Additional features:
Some additional features include.
- Append prefixes to the Archival Reference.
- Identifying the depth / level of each folder.
- Gathering standard set of Metadata.
- Changeable starting reference.
- Logged removal of empty directories.
- An alternative "Accession Reference" mode.
- Compatibility with Win32 / Window's 256 Character limit.
Structure of References
Folder Reference
-->Root 0
---->Folder 1 1
------>Sub Folder 1 1/1
-------->File 1 1/1/1
-------->File 2 1/1/2
------>Sub Folder 2 1/2
-------->File 3 1/2/1
-------->File 4 1/2/2
---->Folder 2 2
------>Sub Folder 3 2/1
------>File 5 2/2
---->File 6 3
The root reference defaults to 0, however this the Prefix option can be utilized to change 0 to the desired prefix / archival reference, changing the structure to:
-->Root Folder ARC
---->Folder ARC/1
------>Sub Folder ARC/1/1
------>File ARC/1/2
etc
Prerequisites
The following modules are utilized and installed with the package:
- pandas
- openpyxl
Optional Modules also include:
- lxml (for XML Export)
- odfpy (for ODS Export)
Python Version 3.8+ is also recommended. It may work on earlier versions, but this has not been tested.
Installation
To install, simply run:
pip install -U auto_Reference_generator
Usage
To run the basic program, run from the terminal:
auto_ref {path/to/your/folder}
Replacing the path with your folder. If a space is in the path enclose in quotations. On Windows this may look like:
auto_ref "C:\Users\Christopher\Downloads\"
Additional options can be appended before or after the root directory.
To run the program with the Prefix option, add the -p option and type in your prefix:
auto_ref "C:\Users\Christopher\Downloads\" -p "ARCH"
This will generate a spreadsheet in a folder called 'meta' within the 'root' directory.
The spreadsheet will be named after the 'root' folder and appended with "_Autoref".
Within the spreadsheet you will have information on the paths of the files as well as some additional metadata: size, extensions and dates.
At the end of the spreadsheet an Archive_Reference column with the generated reference.
(If ran without Prefix Option this will simply be the numerals)
Accession mode
There is an alternative method of generating a reference number; having create a code based on the directory hierarchy you can simply create one that follows an 'accession number' pattern. IE each file or folder regardless of depth will be given a running number; depending on the 'mode' the running number will only apply to Directories, Files or Both!

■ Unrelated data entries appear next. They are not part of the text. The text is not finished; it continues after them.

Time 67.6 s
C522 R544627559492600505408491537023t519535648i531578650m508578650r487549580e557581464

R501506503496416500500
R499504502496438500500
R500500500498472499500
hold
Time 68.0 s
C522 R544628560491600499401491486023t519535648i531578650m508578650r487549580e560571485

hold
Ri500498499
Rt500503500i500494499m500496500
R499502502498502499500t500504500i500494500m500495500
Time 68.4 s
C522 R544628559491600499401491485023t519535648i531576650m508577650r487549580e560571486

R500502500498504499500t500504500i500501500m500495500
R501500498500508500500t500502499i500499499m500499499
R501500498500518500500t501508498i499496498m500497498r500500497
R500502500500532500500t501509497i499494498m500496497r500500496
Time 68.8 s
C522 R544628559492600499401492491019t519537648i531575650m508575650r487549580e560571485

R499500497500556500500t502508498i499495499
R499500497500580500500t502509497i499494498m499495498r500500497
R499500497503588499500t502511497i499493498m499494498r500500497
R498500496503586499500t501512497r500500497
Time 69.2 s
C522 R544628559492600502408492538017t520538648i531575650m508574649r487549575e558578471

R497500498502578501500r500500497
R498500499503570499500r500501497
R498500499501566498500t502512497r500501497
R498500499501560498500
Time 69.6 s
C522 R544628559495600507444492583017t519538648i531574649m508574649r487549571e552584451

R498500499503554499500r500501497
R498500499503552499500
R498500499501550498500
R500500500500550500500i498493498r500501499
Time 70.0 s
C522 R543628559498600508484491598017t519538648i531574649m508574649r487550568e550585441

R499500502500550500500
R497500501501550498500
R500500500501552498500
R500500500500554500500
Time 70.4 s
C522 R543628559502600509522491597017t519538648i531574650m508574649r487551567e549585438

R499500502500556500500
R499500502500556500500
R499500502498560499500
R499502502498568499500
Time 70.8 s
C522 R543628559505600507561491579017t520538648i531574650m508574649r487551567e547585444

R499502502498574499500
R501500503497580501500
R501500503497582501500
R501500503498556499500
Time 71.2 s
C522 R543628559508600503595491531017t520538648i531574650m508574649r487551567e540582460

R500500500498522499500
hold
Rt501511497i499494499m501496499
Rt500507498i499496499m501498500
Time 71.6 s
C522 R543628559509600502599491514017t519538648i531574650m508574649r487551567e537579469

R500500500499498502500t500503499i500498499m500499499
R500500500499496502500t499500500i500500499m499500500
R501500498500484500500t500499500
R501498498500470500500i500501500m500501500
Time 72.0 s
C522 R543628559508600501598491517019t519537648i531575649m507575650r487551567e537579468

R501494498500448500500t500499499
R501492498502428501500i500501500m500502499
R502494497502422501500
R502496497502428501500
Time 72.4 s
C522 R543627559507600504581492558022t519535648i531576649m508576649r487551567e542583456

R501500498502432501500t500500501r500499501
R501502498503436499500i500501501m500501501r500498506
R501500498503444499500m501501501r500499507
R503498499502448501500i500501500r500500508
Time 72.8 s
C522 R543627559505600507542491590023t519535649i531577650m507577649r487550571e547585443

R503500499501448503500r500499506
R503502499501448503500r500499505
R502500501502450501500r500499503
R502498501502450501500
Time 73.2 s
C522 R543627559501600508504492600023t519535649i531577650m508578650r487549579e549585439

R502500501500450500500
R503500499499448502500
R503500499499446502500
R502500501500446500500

Example running Accession in "File" Mode
----> Root ACC-Dir
------> Folder 1 ACC-Dir
--------> File 1 ACC-1
--------> File 2 ACC-2
------> File 3 ACC-3
------> Folder 2 ACC-Dir
--------> Sub-Folder ACC-Dir
----------> File 4 ACC-4
The available modes are File, Dir, All
To run in accession mode, use the -acc and -accp options (A prefix must be set):
auto_ref "C:\Users\Christopher\Downloads\" -acc File -accp "ACC"
When you generate an Accession Reference an Archive_Reference code will always also be generated.
Set start reference
To set a start reference simply add -str followed by (Note this must be numeral)
Clear Empty Directories
Adding --empty or -rm to the will automatically remove any empty directories within the files. It will also generate a simple text log in the meta folder of the empty directories that were removed.
Fixity
You can also generate Fixities by simply adding the -fx option. This will default to using the SHA-1 algorithm, only MD5, SHA-1, SHA-256 and SHA-512 are supported.
To run a SHA-512 generation:
auto_ref "C:\Users\Christopher\Downloads\" -fx SHA-512
Filtering
By default hidden folders and folders named 'meta' will be ignored. You can include hidden folders by using the option --hidden
Skip
If you just want to generate a spreadsheet without a reference code you can add -skp | --skip, and it will simply generate a spreadsheet without the Archive_Reference
Options:
For up to date options use the -h option to show dialog:
Options:
-h, --help Show Help dialog
-p, --prefix Replace Root 0 with specified prefix [string]
Is added to all references
-s --suffix Add a suffix to references [string]
--suffix-options Set whether to apply to files, {apply_to_files,apply_to_folders,
folders,or to all apply_to_all}
default is to apply_to_files.
-l --level-limit Set whether to limit generation to [int]
a specific level.
Note generated references may have
extra delimiter.
-dlm --delimiter Set to change the default delimiter [string]
-acc, --accession Run in "Accession Mode", this will {Dir,File,
generate a running number of either All}
Files, directories, or Both
-accp, --acc-prefix Set the Prefix to append onto the running [boolean]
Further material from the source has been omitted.